A woman flings fish from a white bucket to a flock of hungry gulls. A boy on picket stilts ambles previous a purple home topped in clouds. A gaggle of teenagers leaps into the ocean, their shoulders lit pink by the setting solar.
The 12 tableaux comprising Windward, Sharon Lockhart’s new documentary that premiered on the New York Movie Competition, beseech us to be slowly beguiled. Depicting the rugged terrain of Newfoundland’s Fogo Island, the place Lockhart spent three summers attending to know the tight-knit neighborhood of round 2,000 inhabitants, Windward presents a imaginative and prescient of people each at peace — and of a bit — with pure landscapes. That these people occur to be kids grants every scene even better vitality.
Nonetheless from Sharon Lockhart, Windward (2025) (© Sharon Lockhart, 2025)
The primary shot presents a lean stretch of blue sky adopted by white rock then inexperienced discipline; the sound of waves and wind-swept grass compete for our consideration. So lulling is that this panorama that you just would possibly miss the determine crossing the seaside within the center floor. Is it a woman? A boy? Because the baby stands on prime of the hill then skips throughout it, gender feels irrelevant within the face of such equanimity.
Apart from the youth themselves (who, given their obvious whiteness, counsel a historical past of Indigenous erasure that preceded their existence), there are few indicators of human presence, save the occasional pile of deserted timber or previous tub askew on the hill. In a single scene, the shadow of a kite glides over a cliff earlier than the sail floats into the body. A red-shirted boy stands beneath, his hand pulling an invisible string; within the background, tiny flecks of coloration descend a geologic formation, the one clue that he’s not alone. However to be alone in these locations doesn’t really feel so lonely. We’re pulled into an nearly prelapsarian imaginative and prescient of childhood existence: no telephones, no screens, no sense of impending local weather disaster.
Nonetheless from Sharon Lockhart, Windward (2025) (© Sharon Lockhart, 2025)
On this means, Lockhart’s cinema of the acute pastoral feels oddly Romantic, mingling the chic with the picturesque. Each magnificent in scale and soothing in tenor, the acute lengthy shot is taken to a bucolic excessive. However moderately than merely dwarf her human topics, every tableau invitations us to observe them frolick as a part of the pure environs. When two ladies romp round a discipline strewn with stones and whistling reeds, they belong, as do the gangly urchins creeping towards the tide, the crash of the waves drowning out their squeals.
Lockhart has lengthy been celebrated for her meticulous photographic composition, usually printed at epic scales, as together with her 2008 depiction of shipbuilders at Bathtub Iron Works in Maine.
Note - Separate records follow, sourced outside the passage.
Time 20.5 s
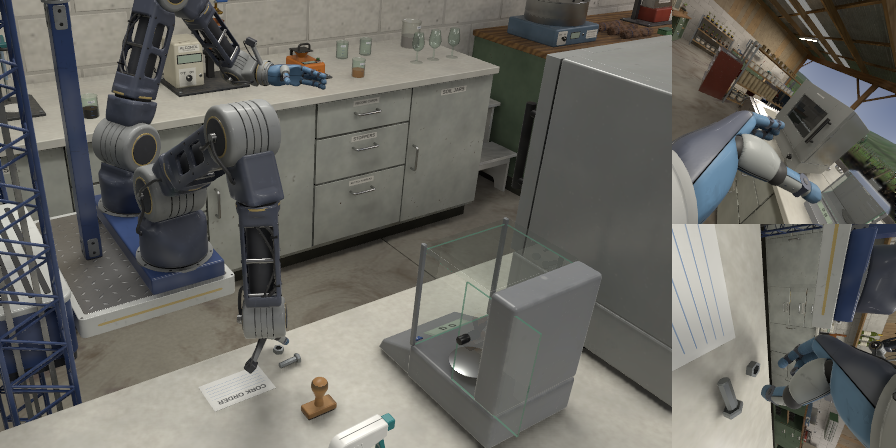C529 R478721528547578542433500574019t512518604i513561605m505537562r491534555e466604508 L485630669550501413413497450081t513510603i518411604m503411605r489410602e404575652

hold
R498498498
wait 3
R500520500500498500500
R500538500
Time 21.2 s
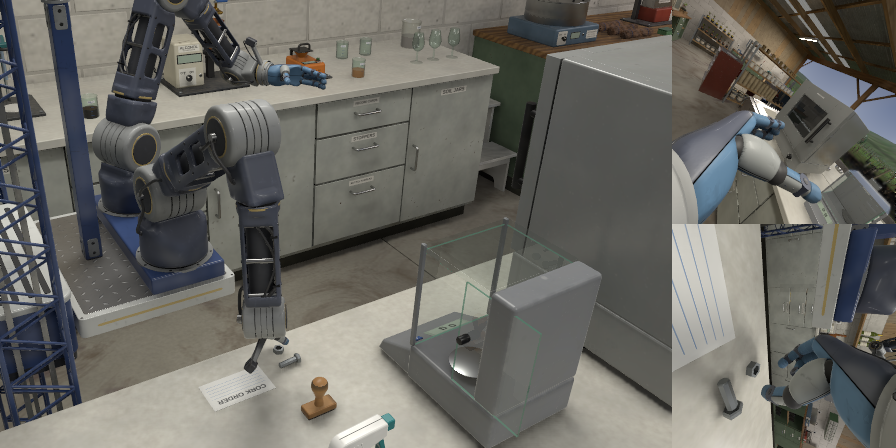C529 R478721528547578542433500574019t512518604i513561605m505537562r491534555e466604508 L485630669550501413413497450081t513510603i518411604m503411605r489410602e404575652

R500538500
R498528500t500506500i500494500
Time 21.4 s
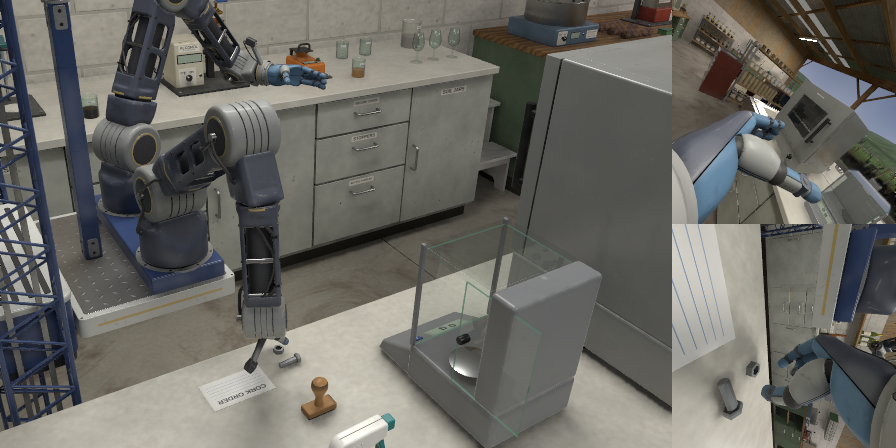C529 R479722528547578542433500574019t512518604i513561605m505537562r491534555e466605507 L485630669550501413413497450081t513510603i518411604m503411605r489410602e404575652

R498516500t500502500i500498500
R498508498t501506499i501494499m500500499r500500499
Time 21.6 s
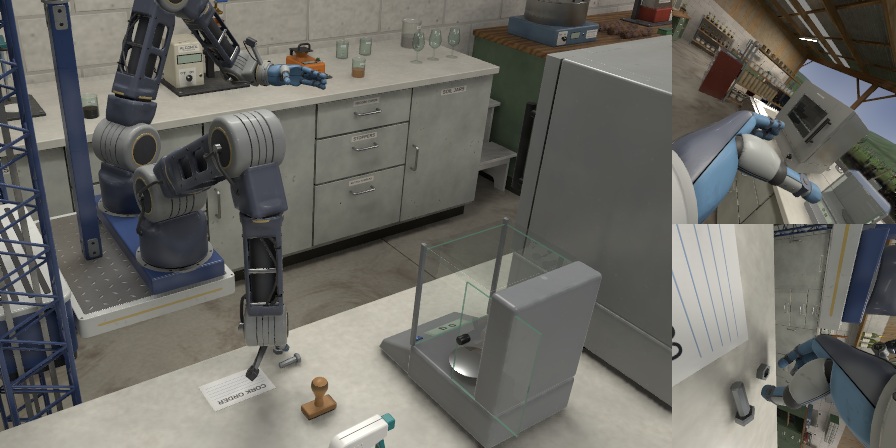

She can also be identified for her transferring portraits of kids, as in her 2005 Pine Flat collection. However moderately than grant us a way of their particular person personalities, Windward presents the Fogo youth from so far-off that they’re indistinguishable from one another. They’re an intrinsic a part of the panorama, which of their presence can’t really feel so austere.
“I don’t think there are many people out there who actually sit through a film, start to finish, in a gallery,” Lockhart as soon as mused in a 2010 interview with filmmaker James Benning. When seen in a theater, Windward calls for that we do exactly that — really feel tiny and large at the exact same time.
Nonetheless from Sharon Lockhart, Windward (2025) (© Sharon Lockhart, 2025)
Windward (2025), directed by Sharon Lockhart, was co-commissioned and co-produced by Fogo Island Arts, the Vega Basis, and the Nationwide Gallery of Canada, with the help of the Energy Plant Modern Artwork Gallery. It premiered on the 63rd New York Movie Competition on September 27.